1] EA2406 Histology and Molecular Pathology of Tumors, University of Bordeaux, Bordeaux, France [2] Dermatology Department, CHU Bordeaux, Bordeaux, France.
EA2406 Histology and Molecular Pathology of Tumors, University of Bordeaux, Bordeaux, France.
Mod Pathol. 2014 Mar;27(3):402-11. doi: 10.1038/modpathol.2013.156. Epub 2013 Sep 13.
Primary cutaneous large B-cell lymphoma, leg type has been individualized from nodal diffuse large B-cell lymphoma. The objective of this study was to screen primary cutaneous large B-cell lymphoma, leg type for genetic alterations recently described in nodal diffuse large B-cell lymphoma. Skin biopsies from 23 patients were analyzed for IRF4, BCL2, BCL6, and MYC expression. FISH testing was performed for BCL2, BCL6, MYC with separation probes and for CDKN2A and PRDM1/BLIMP1 deletion. Multiple sequential FISH analyses with up to six probes were performed to define samples with multiple cytogenetic alterations. MYD88 mutations were studied by Sanger sequencing. All cases but one displayed at least one genetic alteration (96%). Nine patients exhibited a single genetic mutation and 12 combined several alterations (52%). We observed a split for BCL2, BCL6, or MYC in 1/23, 6/23, and 3/23 of cases, respectively. No double-hit lymphoma was observed. CDKN2A deletion was detected by FISH in only 5/23 cases. BLIMP1 and/or 6q deletion was observed at a higher rate in 10/20 of cases. No correlation between rearrangement and immunohistochemical expression was found for BCL2 or MYC. FISH tracking of sequential hybridizations showed that several alterations were carried by the same nuclei. The p.L265P MYD88 mutation was found in 11/18 (61%) of cases. Contrary to most cutaneous lymphomas that rarely harbor primary genetic alteration of their nodal histological equivalent, primary cutaneous large B-cell lymphoma, leg type seems to be a 'cutaneous counterpart' of activated B-cell-like diffuse large B-cell lymphoma with a similar cytogenetic profile and a high rate of MYD88 oncogenic L265P mutation. This also suggests a common lymphomagenesis with NF-κB activation, strong IRF4 expression and terminal B-cell differentiation blockage. Our data support the use of therapies targeting NF-κB, as most patients displayed disease progression and resistance to conventional therapies.
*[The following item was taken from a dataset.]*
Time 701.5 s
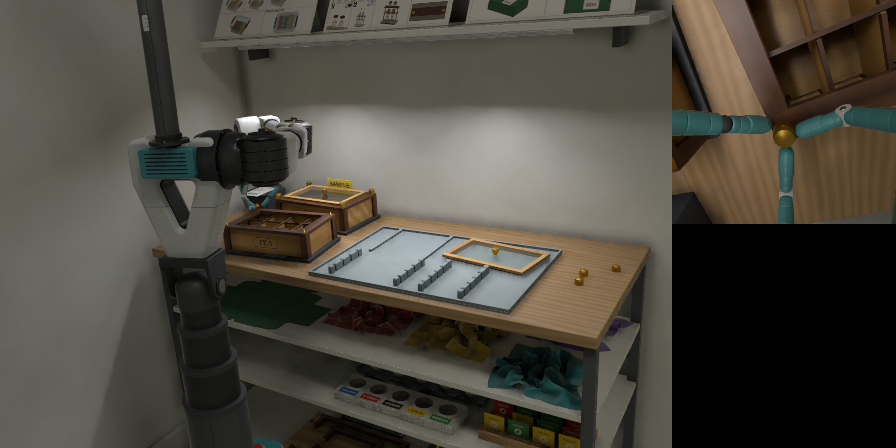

原发性皮肤大 B 细胞淋巴瘤,腿型已从结内弥漫性大 B 细胞淋巴瘤中分离出来。本研究的目的是筛选最近在结内弥漫性大 B 细胞淋巴瘤中描述的原发性皮肤大 B 细胞淋巴瘤,腿型的遗传改变。对 23 例患者的皮肤活检进行了 IRF4、BCL2、BCL6 和 MYC 表达的分析。使用分离探针进行了 BCL2、BCL6、MYC 的 FISH 检测,以及 CDKN2A 和 PRDM1/BLIMP1 缺失的检测。进行了多达 6 个探针的多次连续 FISH 分析,以确定具有多种细胞遗传学改变的样本。通过 Sanger 测序研究了 MYD88 突变。除 1 例外,所有病例均显示至少一种遗传改变(96%)。9 例患者表现出单一基因突变,12 例患者联合多种改变(52%)。我们观察到在 23 例病例中的 1/23、6/23 和 3/23 分别出现了 BCL2、BCL6 或 MYC 的分裂。未观察到双打击淋巴瘤。FISH 在仅 5/23 例中检测到 CDKN2A 缺失。在 10/20 的病例中观察到 BLIMP1 和/或 6q 缺失的发生率更高。在 BCL2 或 MYC 中,未发现重排与免疫组化表达之间的相关性。对连续杂交的 FISH 跟踪显示,几个改变由相同的核携带。在 18 例中的 11 例(61%)发现了 p.L265P MYD88 突变。与很少携带与其结内组织学等效物的原发性遗传改变的大多数皮肤淋巴瘤相反,原发性皮肤大 B 细胞淋巴瘤,腿型似乎是激活 B 细胞样弥漫性大 B 细胞淋巴瘤的“皮肤对应物”,具有相似的细胞遗传学特征和高 MYD88 致癌 L265P 突变率。这也表明共同的淋巴瘤发生与 NF-κB 激活、强烈的 IRF4 表达和末端 B 细胞分化阻断有关。我们的数据支持使用针对 NF-κB 的治疗方法,因为大多数患者表现出疾病进展和对常规治疗的耐药性。